One big problem that we see and we hear from customers is that
serverless does have a cold started problem.
So roughly how serverless works is an
event occurs. This event basically pings some compute
resource that's running in the cloud, say AWS, lambda,
azure functions, whatever. So there is a finite
start, a finite amount of time for that
function running in that compute in the cloud to start up,
execute the program and send a response back. And that is
called a cold start time. So solutions like lambda
or Azure functions, they take about two to 3 seconds
and on an average we see about 250 to 500 milliseconds of
cold start time. Now for applications where this is vital,
this could be a problem. So there are ways to
work around this of course by keeping the instance warm,
for instance. But this cost is borne by you as a dev.
So keeping all of this in mind, I'm going to make a bold
statement, which is the next wave of cloud compute will be powered
by webassembly, specifically serverless webassembly.
And honestly, if you don't believe me, I'm just a random person on the Internet.
Take a look at this tweet from, I think it was mid 2010s
or at least 2018 or 19 by Solomon
hikes. Now he's the founder of Docker and
he actually mentions if WASM, which is Webassembly, plus WaSM,
I'll explain that existed in 2008, we wouldn't have needed to create Docker.
That's how important it is. So if Solomon
Hicks has an insight into tech, the next wave of
cloud computing will be powered by webassembly.
Let's talk a bit about that. Right, so what actually is webassembly?
Now the boring answer is it's just another bytecode format.

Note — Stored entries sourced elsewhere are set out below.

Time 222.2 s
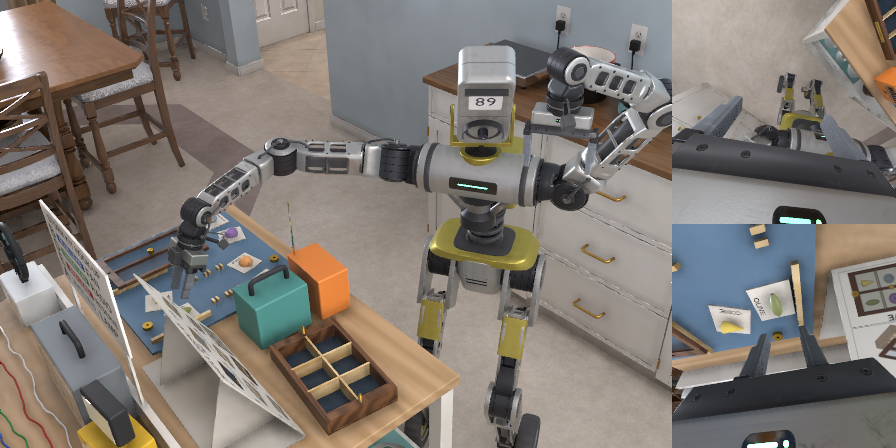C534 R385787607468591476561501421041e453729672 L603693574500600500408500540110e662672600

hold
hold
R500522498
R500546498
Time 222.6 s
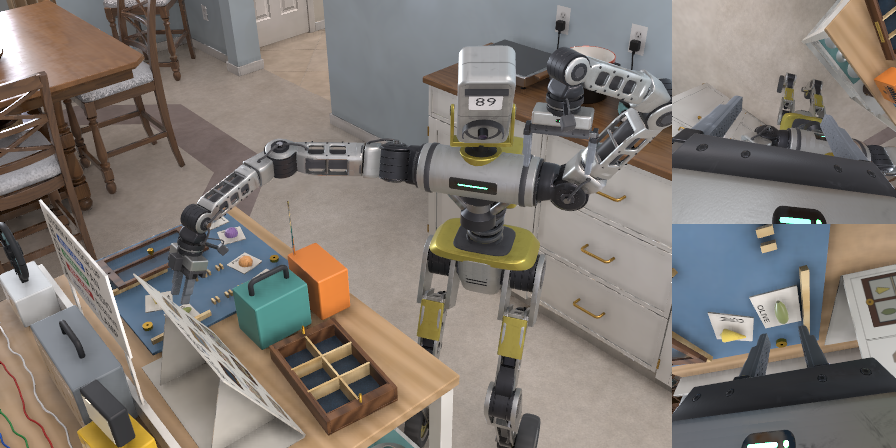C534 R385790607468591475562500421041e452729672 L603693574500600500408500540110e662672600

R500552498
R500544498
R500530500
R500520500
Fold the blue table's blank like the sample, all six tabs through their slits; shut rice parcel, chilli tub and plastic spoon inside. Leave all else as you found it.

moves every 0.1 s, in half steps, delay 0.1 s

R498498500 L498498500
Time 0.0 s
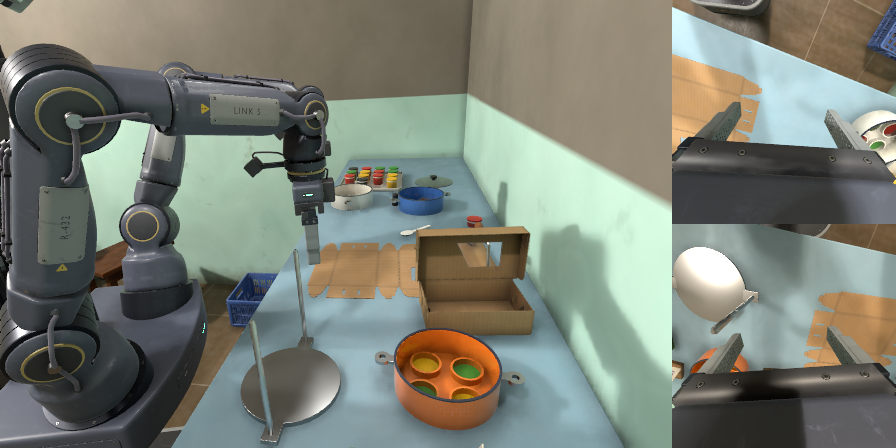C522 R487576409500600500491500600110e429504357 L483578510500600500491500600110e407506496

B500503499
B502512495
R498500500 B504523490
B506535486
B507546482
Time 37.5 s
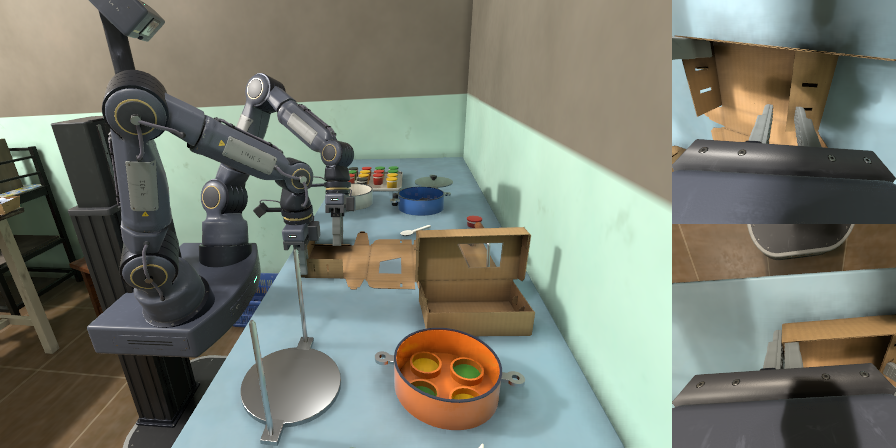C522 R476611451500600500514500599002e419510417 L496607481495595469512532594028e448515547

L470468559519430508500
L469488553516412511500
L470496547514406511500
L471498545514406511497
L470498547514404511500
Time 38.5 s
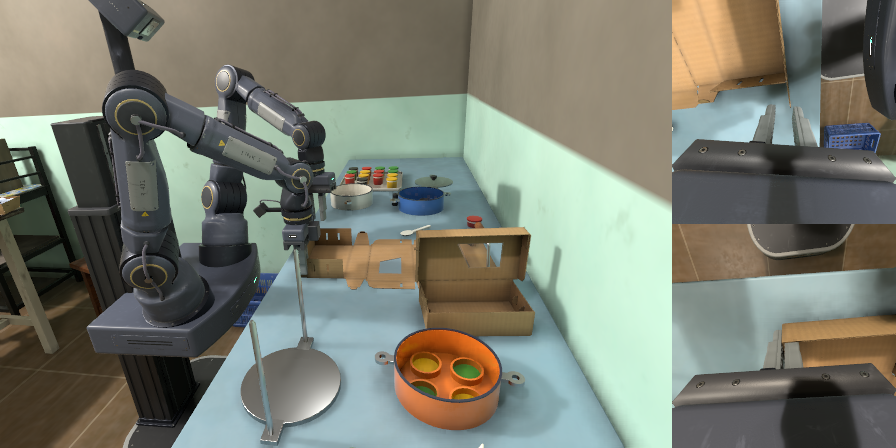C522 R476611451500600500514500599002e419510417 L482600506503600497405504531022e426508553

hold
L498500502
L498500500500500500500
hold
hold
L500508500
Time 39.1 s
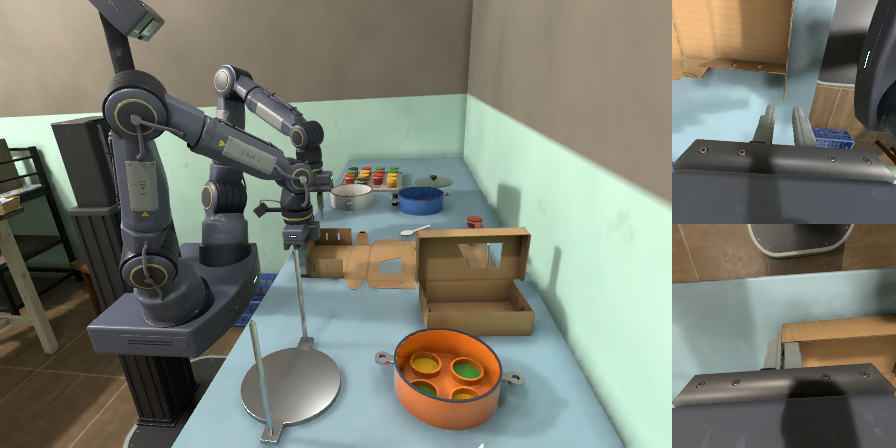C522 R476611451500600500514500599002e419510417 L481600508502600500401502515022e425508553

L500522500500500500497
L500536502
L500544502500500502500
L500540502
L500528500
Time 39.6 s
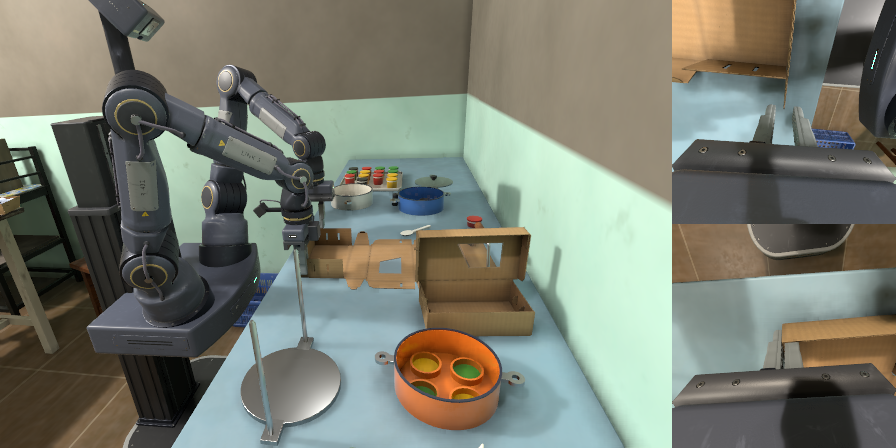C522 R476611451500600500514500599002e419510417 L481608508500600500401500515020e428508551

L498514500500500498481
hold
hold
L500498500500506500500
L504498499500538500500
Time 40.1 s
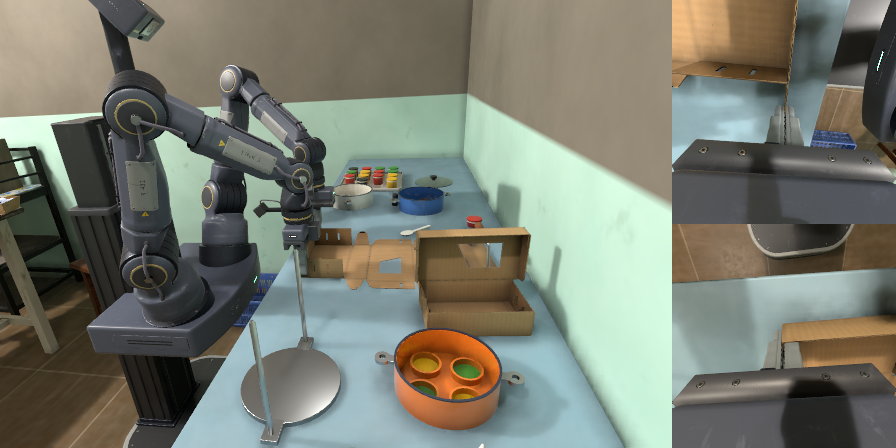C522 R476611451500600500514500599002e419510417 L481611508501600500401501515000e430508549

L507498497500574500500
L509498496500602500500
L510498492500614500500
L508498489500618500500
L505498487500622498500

So for a program to run on a piece of hardware,
it has to be written in an intermediate type code or a low level code
that a computer can understand. And essentially that's what a
bytecode format is. So WebAssembly is just another bytecode format.
The interesting thing for you to know is this technology,
it's a general tech, it's not owned by any company. It was developed
sometime in the mid 2010s by a bunch of companies
working in the browser and front end space. So I think Mozilla
and few others. And the idea was for
it to be able to run any program on a browser
and hence the name Webassembly. And it wasm
designed from the ground up as a portable compilation target.

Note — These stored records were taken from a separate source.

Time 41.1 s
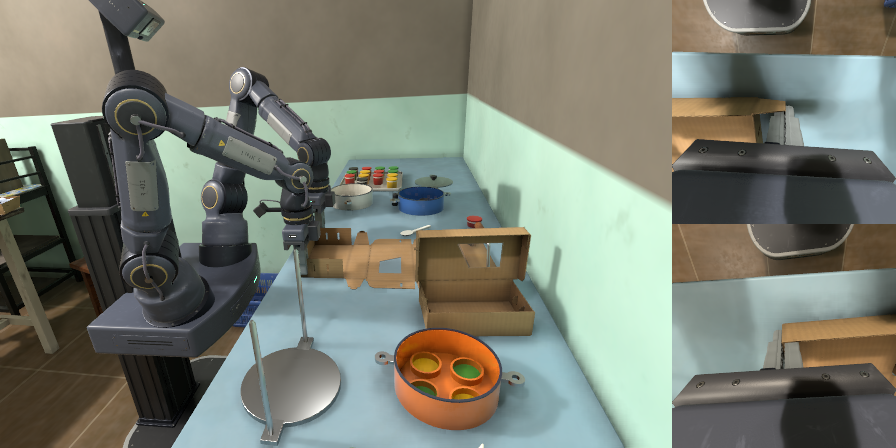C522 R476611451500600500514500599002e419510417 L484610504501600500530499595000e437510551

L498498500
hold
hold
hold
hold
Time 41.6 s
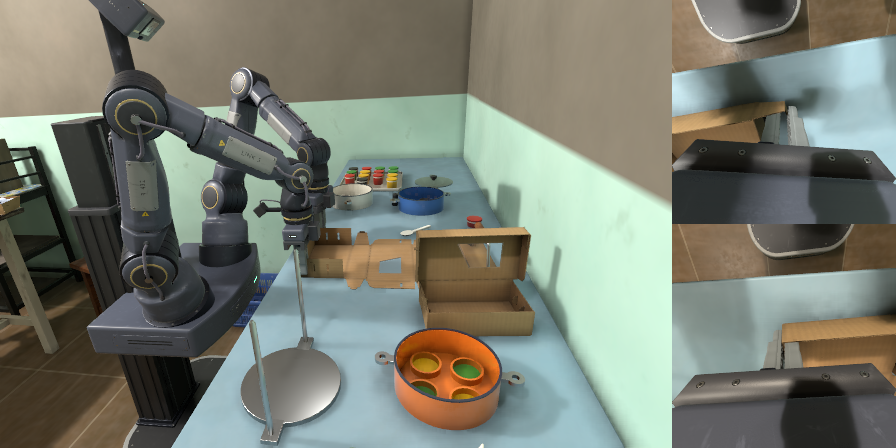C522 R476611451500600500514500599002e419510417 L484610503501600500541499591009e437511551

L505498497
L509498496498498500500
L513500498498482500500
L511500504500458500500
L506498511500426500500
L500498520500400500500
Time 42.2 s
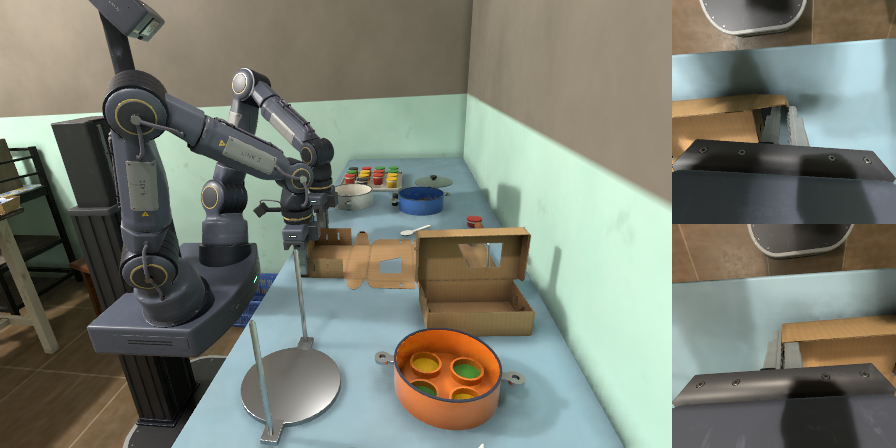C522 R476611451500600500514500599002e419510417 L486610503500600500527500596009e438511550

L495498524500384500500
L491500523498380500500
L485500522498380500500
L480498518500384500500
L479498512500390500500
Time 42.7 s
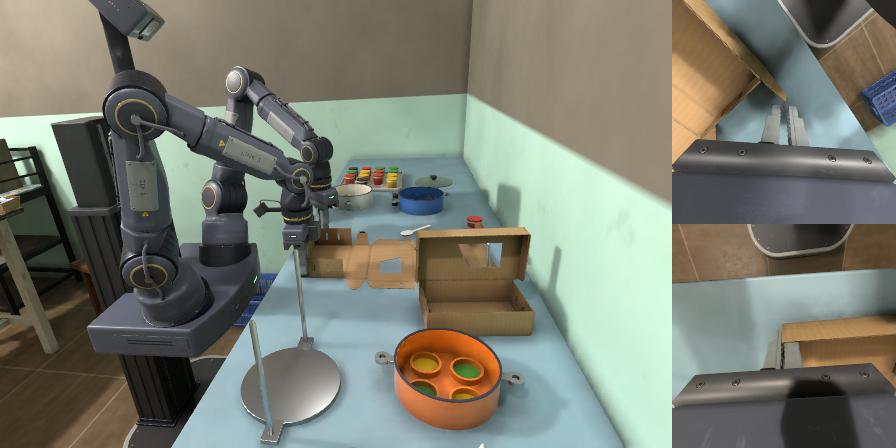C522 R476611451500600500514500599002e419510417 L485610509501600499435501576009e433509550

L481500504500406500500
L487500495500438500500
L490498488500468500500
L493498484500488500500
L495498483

And this means that you could write code in any language,
say Python, Java, JavaScript, ideally any language that could compile
to Webassembly and that could
run in any browser. So that was the idea.
You'll hear me say wasm a lot. And wasm is just short for webassembly.

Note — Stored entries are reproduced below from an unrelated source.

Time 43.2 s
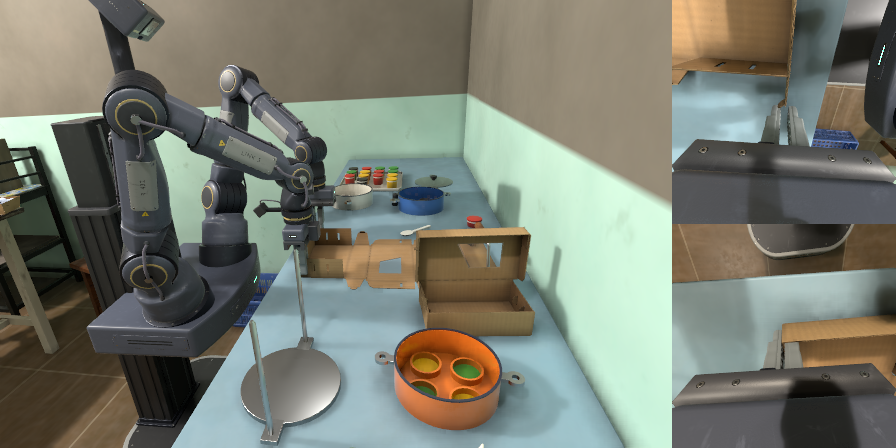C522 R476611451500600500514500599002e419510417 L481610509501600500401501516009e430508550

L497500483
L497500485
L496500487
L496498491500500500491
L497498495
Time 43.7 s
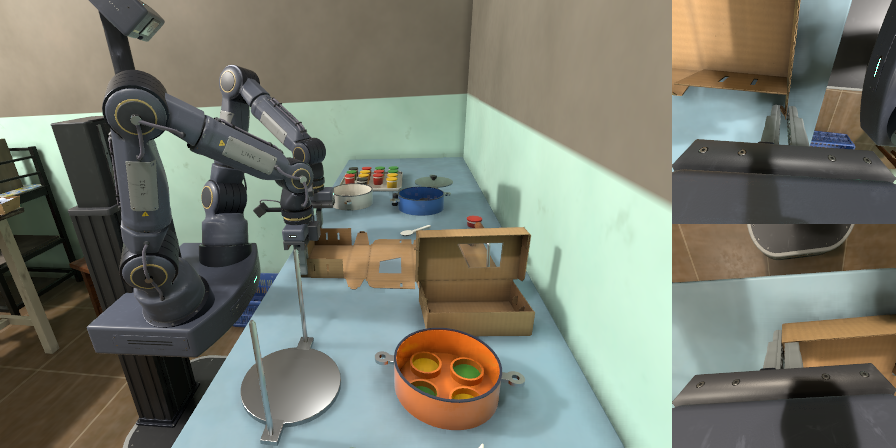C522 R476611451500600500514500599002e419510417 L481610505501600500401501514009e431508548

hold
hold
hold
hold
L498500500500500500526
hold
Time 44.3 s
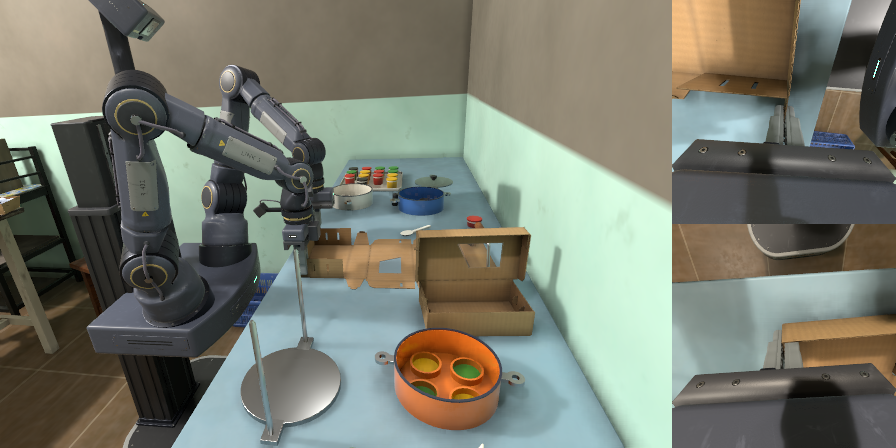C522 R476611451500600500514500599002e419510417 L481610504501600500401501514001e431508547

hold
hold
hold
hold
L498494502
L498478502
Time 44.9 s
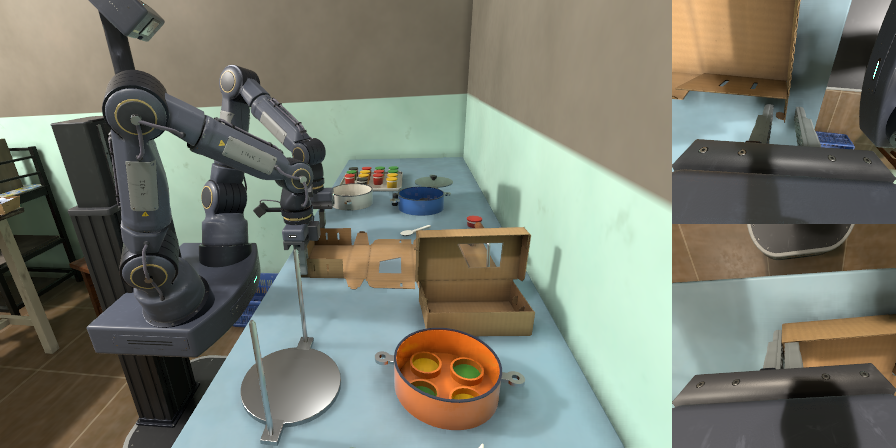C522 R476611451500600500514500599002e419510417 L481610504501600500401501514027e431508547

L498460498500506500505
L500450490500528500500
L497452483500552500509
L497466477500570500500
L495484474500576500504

So how this would work essentially is in a way similar
to how the Java virtual machine worked from back in
the day. So you wrote a program in Java, this compiled to
something called Java Bytecode, the thing that I mentioned earlier. And this
Java bytecode could execute in any Java virtual machine.
And these Java virtual machines could run on Arm processors and x 86
processors. They could run on windows and Linux as
well. The cool thing about Webassembly is you can
write any program in any language, again ideally,
and compile this to a WaSM module which is
in the format of the webassembly bytecode that I spoke
about. Now this WaSm bytecode can execute in any runtime
that supports WaSM. The industry standard or the most
popular one right now is a runtime called WaSM Time.
So any wasm bytecode can run on a webassembly runtime.
And this runtime is designed to run across architecture.
So Arm x 86 whatever operating
system, so windows, Mac, Linux, et cetera. But you can also run it
on Kubernetes, on Raspberry PI and so on.
Literally any place that has support for a webassembly runtime.
A couple of other things to know about WebAssembly is, like I
said, it originated from the browser, but now is available outside
as well. And really the idea was for you to be able to compile
it once and run that code on any number of targets. So once
you've compiled from a program, say in Python to a WASM
format or a webassembly module, this webassembly module should
be able to run anywhere. And that was the idea.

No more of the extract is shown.